A few days ago I discovered that one of the deck railing systems we’re considering has the option to install an ornamental ball as a post cap.

And yes, you know I’m snickering at using “post” and “ball” in the same sentence.  After all, I’ve written a post about balls and a post about posts, so it was practically foreordained that I’d end up putting a post and balls in the same, um… post.

Anyway, the conversation went something like this:

Me:  “We’re going to have to spend an extra $27 on the deck.  I just found some ornamental post caps I like.”

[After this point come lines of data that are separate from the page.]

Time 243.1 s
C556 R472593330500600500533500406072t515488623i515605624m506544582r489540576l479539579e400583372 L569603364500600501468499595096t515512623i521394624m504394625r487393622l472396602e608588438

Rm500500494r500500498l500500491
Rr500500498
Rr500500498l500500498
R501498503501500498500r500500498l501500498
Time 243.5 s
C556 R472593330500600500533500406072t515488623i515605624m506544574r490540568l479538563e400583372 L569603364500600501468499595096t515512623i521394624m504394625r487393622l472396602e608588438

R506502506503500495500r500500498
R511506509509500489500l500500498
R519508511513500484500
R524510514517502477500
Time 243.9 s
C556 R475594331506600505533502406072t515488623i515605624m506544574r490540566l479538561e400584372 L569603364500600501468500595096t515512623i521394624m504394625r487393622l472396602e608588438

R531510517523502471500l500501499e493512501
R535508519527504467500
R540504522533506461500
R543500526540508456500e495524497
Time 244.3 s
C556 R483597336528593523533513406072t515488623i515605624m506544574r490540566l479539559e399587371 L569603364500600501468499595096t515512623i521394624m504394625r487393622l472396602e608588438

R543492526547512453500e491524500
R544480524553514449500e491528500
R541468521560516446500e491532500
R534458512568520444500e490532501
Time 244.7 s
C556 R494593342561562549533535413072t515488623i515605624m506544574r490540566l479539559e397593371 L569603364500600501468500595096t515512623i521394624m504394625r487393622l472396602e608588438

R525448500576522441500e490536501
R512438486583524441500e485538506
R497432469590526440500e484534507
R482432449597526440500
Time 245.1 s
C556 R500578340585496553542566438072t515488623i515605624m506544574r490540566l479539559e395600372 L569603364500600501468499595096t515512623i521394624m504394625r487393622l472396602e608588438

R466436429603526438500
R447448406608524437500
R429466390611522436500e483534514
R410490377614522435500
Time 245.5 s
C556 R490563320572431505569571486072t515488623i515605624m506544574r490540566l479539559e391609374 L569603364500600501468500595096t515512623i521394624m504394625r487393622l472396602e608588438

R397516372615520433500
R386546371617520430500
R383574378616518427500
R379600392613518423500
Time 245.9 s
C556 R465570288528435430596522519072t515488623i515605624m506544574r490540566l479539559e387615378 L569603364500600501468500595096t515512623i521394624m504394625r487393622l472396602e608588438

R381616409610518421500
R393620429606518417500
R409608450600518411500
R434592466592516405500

Hubby:  “Oh?  What do they look like?”

Me: “They’re balls.”

*silence*

Me:  “You know, an ornamental ball that sits on top of the post.”

Hubby:  “Okay… How many for the deck?  One on each post?”

Me: “Oh, no, only three; one on each outside corner.  There’s such a thing as too many balls, you know.”

Hubby:  “Yeah, I’d say three might be one too many…”

So there you have it:  Too many balls in the air, and too many balls on our deck.

And I’m nobly restraining myself from making any more deck jokes, but I’ve just gotta say that I think we’re going to like it here.  Hubby’s deck is bigger than it’s ever been!  And with three brand-new balls; well, what’s not to like?

What’s bouncing in your world this week?